他们头一次正正经经好好的在霸刀山庄正厅坐下来谈事已经为的是柳静海的婚礼,少侠这么多年看着两人相识相知相思也是感慨万千,当仁不让揽下了夫家人的活。转头却没想到柳惊涛替柳风骨来商量六礼,柳静海还担心两人万一有什么不合,被柳惊涛打发回去准备起了采纳所用的礼品。
霸刀山庄和唐家堡的婚礼,自然是要办的体面风光,所有人两地来往忙得脚不沾地,偏偏这和柳静海没有什么关系,少侠得空带着新写的扇子塞在柳静海手里,上面写着的催妆诗墨迹未干。

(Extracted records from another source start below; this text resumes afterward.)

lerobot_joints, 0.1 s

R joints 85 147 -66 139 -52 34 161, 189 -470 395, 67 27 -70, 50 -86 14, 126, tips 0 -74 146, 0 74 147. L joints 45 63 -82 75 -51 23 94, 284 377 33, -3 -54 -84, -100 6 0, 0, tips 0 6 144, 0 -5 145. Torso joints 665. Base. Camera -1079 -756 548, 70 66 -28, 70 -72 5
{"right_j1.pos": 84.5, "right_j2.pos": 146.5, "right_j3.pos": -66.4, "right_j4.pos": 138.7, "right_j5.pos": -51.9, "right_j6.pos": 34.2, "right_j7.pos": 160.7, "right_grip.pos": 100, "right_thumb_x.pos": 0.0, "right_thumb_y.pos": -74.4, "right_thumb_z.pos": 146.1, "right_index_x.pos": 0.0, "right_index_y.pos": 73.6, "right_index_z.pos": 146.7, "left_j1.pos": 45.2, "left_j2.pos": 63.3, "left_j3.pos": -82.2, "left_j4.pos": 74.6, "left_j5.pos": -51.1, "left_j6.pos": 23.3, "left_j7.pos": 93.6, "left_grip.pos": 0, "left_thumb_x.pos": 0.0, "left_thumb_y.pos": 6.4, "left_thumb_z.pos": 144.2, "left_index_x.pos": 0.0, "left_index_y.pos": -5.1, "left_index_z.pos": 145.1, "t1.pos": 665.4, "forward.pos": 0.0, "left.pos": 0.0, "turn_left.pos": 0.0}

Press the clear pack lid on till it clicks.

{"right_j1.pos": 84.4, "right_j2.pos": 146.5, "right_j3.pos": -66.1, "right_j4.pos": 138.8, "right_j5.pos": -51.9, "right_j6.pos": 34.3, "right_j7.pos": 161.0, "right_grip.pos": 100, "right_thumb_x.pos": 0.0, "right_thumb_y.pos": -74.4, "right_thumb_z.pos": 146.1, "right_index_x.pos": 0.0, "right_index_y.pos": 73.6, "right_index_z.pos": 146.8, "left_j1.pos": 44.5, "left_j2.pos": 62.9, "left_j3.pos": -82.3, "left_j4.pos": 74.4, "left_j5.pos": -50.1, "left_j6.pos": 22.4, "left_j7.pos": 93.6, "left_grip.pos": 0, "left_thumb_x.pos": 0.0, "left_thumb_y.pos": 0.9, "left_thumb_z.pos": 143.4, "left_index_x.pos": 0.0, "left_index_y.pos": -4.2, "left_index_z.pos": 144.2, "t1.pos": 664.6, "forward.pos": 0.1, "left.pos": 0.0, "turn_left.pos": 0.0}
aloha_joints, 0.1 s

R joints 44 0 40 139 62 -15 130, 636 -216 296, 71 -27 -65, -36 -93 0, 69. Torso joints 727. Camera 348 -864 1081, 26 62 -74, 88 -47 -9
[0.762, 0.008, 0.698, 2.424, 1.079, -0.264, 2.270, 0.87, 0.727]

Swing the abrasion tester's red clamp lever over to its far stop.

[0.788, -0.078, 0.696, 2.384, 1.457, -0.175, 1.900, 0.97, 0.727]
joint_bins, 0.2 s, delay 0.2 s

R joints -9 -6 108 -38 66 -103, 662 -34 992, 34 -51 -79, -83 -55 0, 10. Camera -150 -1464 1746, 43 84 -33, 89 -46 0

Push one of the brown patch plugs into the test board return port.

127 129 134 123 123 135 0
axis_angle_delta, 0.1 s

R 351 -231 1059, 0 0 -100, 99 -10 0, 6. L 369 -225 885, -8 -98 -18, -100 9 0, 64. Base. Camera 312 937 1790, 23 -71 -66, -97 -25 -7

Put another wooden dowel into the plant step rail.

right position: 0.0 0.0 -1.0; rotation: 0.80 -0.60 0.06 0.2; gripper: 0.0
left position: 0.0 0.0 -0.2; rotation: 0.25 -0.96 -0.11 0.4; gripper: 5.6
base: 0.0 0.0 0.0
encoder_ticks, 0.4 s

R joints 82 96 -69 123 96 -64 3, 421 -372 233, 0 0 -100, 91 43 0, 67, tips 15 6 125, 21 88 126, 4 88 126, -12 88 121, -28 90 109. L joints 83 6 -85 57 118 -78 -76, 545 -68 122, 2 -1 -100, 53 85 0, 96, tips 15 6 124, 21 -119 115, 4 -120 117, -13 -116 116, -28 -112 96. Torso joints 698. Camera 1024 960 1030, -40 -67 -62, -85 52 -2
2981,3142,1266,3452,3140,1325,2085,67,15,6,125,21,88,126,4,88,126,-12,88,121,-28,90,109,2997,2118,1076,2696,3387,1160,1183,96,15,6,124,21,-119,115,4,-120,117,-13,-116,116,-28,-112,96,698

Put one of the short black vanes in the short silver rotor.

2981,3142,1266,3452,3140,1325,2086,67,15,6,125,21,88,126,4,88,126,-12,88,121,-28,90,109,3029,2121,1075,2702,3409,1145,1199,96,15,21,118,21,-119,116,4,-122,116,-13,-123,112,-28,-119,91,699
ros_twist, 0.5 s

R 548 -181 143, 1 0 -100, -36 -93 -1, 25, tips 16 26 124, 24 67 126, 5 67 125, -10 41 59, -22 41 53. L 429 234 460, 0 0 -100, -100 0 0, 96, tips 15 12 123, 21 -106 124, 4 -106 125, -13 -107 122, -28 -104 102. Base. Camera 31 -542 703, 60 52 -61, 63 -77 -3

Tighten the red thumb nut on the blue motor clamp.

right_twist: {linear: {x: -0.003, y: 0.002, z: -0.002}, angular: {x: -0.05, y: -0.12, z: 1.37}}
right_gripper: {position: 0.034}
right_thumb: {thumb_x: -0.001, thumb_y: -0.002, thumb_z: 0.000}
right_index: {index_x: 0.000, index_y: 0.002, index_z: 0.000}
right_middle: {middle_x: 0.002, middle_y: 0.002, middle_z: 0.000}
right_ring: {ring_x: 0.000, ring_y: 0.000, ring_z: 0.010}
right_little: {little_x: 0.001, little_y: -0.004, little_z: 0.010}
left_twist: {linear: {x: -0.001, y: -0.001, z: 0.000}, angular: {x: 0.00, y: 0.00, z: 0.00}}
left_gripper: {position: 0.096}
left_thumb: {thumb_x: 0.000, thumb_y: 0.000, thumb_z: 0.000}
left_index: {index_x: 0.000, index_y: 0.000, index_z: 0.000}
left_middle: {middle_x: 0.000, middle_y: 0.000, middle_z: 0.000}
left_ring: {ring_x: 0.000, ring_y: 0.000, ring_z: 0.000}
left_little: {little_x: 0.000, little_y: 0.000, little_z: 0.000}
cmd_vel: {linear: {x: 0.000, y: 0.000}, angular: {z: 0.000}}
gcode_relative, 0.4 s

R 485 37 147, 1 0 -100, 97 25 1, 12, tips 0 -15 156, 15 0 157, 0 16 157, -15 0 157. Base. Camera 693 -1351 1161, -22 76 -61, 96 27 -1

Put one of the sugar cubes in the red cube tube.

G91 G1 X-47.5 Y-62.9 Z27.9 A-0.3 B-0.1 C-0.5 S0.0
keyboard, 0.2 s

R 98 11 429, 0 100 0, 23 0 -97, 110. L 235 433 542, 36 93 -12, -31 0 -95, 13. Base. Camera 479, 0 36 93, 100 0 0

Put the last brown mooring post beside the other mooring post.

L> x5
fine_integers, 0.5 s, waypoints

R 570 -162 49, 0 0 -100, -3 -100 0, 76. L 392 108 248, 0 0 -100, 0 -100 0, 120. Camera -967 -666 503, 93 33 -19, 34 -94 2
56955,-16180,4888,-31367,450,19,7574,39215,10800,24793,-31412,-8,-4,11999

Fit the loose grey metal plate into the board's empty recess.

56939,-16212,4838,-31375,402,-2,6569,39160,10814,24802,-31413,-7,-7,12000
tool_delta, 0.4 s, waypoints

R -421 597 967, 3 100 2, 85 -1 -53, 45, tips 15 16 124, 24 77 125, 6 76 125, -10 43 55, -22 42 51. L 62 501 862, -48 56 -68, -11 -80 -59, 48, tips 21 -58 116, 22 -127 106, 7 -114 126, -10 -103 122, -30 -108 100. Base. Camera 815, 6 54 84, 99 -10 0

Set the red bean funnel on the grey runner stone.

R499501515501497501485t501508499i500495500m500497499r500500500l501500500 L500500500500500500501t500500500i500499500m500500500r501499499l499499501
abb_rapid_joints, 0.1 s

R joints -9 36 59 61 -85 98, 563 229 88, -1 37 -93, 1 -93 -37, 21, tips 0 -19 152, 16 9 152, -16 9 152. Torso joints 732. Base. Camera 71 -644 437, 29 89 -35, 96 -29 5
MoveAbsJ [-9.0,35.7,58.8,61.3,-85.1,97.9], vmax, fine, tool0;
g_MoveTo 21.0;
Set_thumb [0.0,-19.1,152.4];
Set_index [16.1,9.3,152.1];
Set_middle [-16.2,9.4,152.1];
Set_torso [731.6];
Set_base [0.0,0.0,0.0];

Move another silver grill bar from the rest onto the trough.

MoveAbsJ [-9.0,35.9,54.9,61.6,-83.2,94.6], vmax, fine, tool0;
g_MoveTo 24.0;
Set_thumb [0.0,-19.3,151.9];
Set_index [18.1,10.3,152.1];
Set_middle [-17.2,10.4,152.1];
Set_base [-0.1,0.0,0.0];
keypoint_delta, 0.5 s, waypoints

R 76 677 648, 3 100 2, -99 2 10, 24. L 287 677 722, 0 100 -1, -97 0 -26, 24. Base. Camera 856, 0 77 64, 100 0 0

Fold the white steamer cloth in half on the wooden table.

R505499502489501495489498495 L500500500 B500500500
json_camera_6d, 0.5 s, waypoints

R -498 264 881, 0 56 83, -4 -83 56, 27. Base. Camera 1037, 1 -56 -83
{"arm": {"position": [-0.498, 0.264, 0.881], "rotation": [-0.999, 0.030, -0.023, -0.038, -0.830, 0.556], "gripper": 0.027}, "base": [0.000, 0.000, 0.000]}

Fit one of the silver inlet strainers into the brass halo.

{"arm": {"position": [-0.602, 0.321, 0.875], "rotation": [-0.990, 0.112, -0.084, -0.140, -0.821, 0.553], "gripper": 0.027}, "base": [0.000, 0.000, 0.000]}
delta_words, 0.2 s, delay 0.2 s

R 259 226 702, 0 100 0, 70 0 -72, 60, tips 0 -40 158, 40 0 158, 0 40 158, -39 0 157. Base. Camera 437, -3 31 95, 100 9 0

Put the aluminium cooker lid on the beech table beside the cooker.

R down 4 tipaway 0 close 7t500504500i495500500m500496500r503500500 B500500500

到了新婚前几夜少侠带着一箩筐喜庆的干果来撒帐,柳惊涛作为长兄自然也要跟着,灯火昏暗看不真切,门外有人放着爆竹,少侠轻巧的把干果洒在红色绣鸳鸯的被面上。
烛火映着就如同隔着一块纱网看不真切,而少侠在里面格外鲜明,柳惊涛自己也估摸不准自己在想什么,探身抓住少侠还未收回的手,凑近轻轻贴上了少侠的唇齿。
他们以往的亲吻不多,每一次都带着点血腥的戏剧性,少有如此简单的摩擦相贴,耳边尚有门外爆竹和年轻弟子的笑声,一时间两人心跳都漏上一拍,直到分开时连呼吸都乱了许多。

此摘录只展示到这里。